老後に資金難に陥らない、安心できる利回りとは

 このご夫妻は、これまで貯めてきた約1500万円のお金を全額、普通預金で管理されてきました。キャッシュフローを見ると、この1500万円は70歳前後になるまで、手を付けずに済みそうだということも分かります。前ページのグラフで、オレンジ色の線で四角く囲んだ部分が、その期間を示しています。

 理論的には、この1500万円は中長期運用に投入できることになります。しかし、人生いつ何が起きるか分からないので、ご夫妻は緊急予備資金として、500万円を手元に置くという結論に至りました。

 つまり、資産運用に向けようと考えた資金は1000万円です。ここで問題になるのが、この1000万円の利回りが毎年どの程度なら、ご夫妻の老後の資金難を解決できるのかという点です。
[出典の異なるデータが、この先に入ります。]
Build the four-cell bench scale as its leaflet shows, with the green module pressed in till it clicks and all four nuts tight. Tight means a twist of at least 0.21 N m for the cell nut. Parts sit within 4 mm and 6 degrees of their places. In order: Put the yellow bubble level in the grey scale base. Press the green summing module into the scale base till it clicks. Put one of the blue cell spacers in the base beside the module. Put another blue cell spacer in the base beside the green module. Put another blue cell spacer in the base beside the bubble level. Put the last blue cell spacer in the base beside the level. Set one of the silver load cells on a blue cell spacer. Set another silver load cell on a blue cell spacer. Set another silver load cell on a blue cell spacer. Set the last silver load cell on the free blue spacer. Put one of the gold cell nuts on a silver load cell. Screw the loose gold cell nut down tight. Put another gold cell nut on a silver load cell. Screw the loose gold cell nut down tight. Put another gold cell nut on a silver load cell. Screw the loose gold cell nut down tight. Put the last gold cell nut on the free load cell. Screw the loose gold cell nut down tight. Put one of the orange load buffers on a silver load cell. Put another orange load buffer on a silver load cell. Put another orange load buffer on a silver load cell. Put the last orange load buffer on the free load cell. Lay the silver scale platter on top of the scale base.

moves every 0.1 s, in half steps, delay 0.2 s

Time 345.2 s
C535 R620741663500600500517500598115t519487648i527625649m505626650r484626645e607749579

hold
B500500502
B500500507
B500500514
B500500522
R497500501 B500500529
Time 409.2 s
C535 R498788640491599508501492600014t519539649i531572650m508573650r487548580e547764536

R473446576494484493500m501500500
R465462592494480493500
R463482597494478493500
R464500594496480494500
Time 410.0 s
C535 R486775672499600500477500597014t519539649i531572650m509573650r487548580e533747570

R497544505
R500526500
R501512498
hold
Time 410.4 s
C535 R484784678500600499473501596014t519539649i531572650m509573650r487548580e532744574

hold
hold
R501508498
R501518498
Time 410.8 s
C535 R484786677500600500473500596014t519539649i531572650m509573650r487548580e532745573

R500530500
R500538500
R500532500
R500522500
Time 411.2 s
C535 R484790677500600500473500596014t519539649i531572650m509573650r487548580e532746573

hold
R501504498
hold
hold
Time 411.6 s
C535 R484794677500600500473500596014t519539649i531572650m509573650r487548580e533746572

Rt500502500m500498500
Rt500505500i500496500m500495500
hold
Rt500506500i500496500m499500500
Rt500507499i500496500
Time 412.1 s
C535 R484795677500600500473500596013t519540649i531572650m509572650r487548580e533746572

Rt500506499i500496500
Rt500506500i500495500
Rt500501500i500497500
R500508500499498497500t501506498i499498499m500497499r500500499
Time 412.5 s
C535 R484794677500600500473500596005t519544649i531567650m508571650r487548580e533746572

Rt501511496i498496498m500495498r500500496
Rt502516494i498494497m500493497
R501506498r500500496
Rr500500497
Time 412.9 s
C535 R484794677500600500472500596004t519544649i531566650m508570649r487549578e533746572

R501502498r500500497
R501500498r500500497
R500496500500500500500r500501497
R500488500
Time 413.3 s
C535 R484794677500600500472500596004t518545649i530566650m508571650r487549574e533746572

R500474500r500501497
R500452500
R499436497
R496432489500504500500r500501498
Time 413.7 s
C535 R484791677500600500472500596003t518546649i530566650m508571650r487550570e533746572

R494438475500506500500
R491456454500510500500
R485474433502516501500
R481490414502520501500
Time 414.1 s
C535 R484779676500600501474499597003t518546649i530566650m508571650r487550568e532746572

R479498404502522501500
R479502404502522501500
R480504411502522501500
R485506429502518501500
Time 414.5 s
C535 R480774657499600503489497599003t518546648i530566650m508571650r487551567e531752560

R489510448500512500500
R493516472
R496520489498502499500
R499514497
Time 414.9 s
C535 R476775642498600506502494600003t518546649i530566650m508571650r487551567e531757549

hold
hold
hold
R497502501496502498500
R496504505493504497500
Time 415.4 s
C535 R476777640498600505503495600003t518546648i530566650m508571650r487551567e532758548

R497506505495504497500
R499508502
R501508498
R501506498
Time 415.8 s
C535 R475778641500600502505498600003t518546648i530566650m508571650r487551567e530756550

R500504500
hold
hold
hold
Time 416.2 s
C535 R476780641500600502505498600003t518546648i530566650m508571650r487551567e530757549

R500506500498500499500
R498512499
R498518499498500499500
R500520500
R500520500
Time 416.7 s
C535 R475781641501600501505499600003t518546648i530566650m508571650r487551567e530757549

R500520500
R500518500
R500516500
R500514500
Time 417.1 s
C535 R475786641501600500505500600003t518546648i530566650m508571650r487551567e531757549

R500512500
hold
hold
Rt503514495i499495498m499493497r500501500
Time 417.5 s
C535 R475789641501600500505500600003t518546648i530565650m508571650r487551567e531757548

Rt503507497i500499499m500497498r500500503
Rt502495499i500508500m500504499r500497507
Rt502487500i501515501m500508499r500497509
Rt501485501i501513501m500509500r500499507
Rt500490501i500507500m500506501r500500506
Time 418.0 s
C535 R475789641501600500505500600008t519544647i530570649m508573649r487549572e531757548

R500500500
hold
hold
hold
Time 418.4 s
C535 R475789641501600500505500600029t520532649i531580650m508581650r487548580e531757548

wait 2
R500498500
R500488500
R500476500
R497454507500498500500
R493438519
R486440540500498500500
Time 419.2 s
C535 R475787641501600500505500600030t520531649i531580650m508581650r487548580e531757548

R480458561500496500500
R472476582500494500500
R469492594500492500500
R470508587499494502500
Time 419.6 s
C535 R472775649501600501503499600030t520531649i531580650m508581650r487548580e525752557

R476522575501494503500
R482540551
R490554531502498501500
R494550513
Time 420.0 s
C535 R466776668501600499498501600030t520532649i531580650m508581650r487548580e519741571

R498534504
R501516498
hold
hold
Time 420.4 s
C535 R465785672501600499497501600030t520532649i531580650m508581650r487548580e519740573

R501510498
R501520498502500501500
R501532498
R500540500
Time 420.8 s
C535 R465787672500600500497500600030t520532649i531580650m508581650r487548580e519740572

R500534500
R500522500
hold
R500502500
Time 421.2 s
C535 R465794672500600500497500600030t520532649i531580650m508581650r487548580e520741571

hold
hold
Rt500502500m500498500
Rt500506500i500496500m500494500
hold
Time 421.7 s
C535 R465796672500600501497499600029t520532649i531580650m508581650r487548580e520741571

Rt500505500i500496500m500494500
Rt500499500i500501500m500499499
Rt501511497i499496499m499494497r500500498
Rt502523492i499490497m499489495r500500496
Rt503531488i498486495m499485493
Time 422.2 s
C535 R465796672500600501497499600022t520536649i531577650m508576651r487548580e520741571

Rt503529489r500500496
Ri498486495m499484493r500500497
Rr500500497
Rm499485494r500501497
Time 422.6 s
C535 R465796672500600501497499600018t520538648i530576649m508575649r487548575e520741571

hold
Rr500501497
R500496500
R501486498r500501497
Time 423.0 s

 実際の相談の場では、ご意見を聞きながら、投入資金に利回りを与えた場合のシミュレーションを複数作成していきます。ここでは、このご夫妻が最終的なイメージとして採用した、利回り4%の例(下図グラフ)をご覧下さい。

 いかがでしょうか。1000万円の資金に4%の金利を与えるだけで、未来の資産残高に大きな変化が起きることを理解いただけたかと思います。

 普通預金だけで管理していた場合は、77歳前後で0円となっていた残高が、4%の金利が実現きれば、同じ77歳前後で2500万円になります。これならば、安心して長生きできるのではないでしょうか。